Project 2: Ice Cream

There's a flavor of Ben and Jerry's ice cream called ``Everything but the ...'' that includes almonds, peanut butter cups, white-chocolate chunks, and toffee pieces among a mix of vanilla and chocolate ice cream. While everybody likes ice cream, many people like some parts more than others. Personally, I prefer vanilla ice cream to chocolate, and I particularly like white chocolate. My daughter Sam (who came up with the idea that led to this project) prefers chocolate ice cream, on the other hand.

When a large container of this ice cream is shared among a family, there is room for both competition and collaboration. People will compete for the bits that everybody likes, but if two people have complementary preferences they might cooperate. For example, if Bob likes almonds, he might take a serve of ice cream that is strategically selected to include many almonds. That might expose a new layer of ice cream with toffee pieces that Alice particularly likes, so Bob hands the container to Alice when he's done.

The Reliable Ice-Cream Company makes a family-sized ice cream container that is 24cm long by 15cm wide by 8cm high. We'll model the container as a grid of cells, each cell being a cube of side length 1cm. A cell can contain one of F flavors, corresponding to either a special ingredient (e.g., a nut) or a base flavor (e.g., vanilla ice cream). The Reliable Ice-Cream Company is reliable because they guarantee a fixed and equal number of cells of each flavor, and advertise those numbers on the container label. So if you haven't seen any almonds yet, they're waiting in the lower layers! The ice cream is randomly ``shuffled'' so that each cell has the same independent probability of being occupied by a certain flavor. The Reliable Ice Cream Company manufactures nine kinds of ice cream, one for each of the following values of F: {2,3,4,5,6,8,9,10,12}.

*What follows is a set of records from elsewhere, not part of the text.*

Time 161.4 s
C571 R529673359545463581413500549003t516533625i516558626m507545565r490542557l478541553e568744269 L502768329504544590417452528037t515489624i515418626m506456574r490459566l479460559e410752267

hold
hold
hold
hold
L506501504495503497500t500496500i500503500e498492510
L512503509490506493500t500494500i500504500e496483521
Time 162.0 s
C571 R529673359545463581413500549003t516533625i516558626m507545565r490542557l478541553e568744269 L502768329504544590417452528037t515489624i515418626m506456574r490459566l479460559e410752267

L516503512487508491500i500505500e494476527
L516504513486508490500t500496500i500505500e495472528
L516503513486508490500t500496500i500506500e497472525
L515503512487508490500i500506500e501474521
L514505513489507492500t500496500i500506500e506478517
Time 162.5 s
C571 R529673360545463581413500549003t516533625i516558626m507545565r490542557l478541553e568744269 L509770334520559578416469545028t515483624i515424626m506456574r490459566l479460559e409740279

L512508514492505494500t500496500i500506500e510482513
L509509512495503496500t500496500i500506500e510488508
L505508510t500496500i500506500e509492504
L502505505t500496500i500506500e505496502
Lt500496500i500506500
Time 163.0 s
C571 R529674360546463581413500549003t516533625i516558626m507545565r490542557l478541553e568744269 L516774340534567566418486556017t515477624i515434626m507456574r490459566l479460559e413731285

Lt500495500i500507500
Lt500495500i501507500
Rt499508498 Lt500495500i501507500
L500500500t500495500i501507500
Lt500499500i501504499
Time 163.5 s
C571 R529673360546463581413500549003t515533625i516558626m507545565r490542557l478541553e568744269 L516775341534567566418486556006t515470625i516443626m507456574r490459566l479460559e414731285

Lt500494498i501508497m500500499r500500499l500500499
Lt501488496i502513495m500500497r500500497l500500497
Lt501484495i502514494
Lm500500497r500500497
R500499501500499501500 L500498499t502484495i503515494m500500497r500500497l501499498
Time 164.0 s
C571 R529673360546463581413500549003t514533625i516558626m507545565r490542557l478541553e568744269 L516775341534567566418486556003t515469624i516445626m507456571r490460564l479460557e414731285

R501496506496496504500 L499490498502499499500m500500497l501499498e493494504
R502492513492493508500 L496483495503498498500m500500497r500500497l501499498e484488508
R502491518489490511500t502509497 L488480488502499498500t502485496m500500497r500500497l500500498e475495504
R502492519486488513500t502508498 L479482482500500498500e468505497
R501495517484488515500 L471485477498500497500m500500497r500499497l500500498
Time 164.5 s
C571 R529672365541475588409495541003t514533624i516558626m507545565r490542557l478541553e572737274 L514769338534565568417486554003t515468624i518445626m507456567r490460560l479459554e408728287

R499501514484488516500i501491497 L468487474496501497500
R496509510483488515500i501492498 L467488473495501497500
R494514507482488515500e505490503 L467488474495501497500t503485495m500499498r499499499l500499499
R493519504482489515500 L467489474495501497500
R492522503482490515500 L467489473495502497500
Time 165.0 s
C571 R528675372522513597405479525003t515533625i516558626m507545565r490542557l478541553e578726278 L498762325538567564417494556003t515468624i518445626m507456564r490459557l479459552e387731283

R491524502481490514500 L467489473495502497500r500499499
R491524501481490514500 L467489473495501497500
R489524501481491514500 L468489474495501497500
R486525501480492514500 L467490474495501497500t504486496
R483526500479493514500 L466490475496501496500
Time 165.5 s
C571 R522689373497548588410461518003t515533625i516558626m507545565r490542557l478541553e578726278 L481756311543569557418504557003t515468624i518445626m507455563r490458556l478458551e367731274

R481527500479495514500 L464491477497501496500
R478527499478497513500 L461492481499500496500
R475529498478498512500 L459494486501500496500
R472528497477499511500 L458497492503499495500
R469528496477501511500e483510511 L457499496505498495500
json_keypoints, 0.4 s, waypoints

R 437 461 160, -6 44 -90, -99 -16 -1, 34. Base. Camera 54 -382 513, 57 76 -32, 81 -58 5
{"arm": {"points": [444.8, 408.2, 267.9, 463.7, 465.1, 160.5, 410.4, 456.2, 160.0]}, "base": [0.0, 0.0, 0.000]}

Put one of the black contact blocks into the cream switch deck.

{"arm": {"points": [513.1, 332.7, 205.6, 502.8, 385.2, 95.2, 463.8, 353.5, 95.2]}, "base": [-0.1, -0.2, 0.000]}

The ice cream is shared among a family of p people in the following manner: A person, say Alice, is chosen randomly to go first. Alice serves herself some ice cream according to the procedure described below. Then Alice chooses who in the family to pass the ice cream container to next, say Bob. Bob then serves himself, and chooses another family member, and so on. Every family member gets to receive the container exactly $\lfloor \frac{120}{p} \rfloor$ times, and is allowed to take up to 24 units of ice cream each time. When passing the ice cream around, you cannot pass the container to somebody who has already had h helpings if there are family members who have received fewer than h helpings.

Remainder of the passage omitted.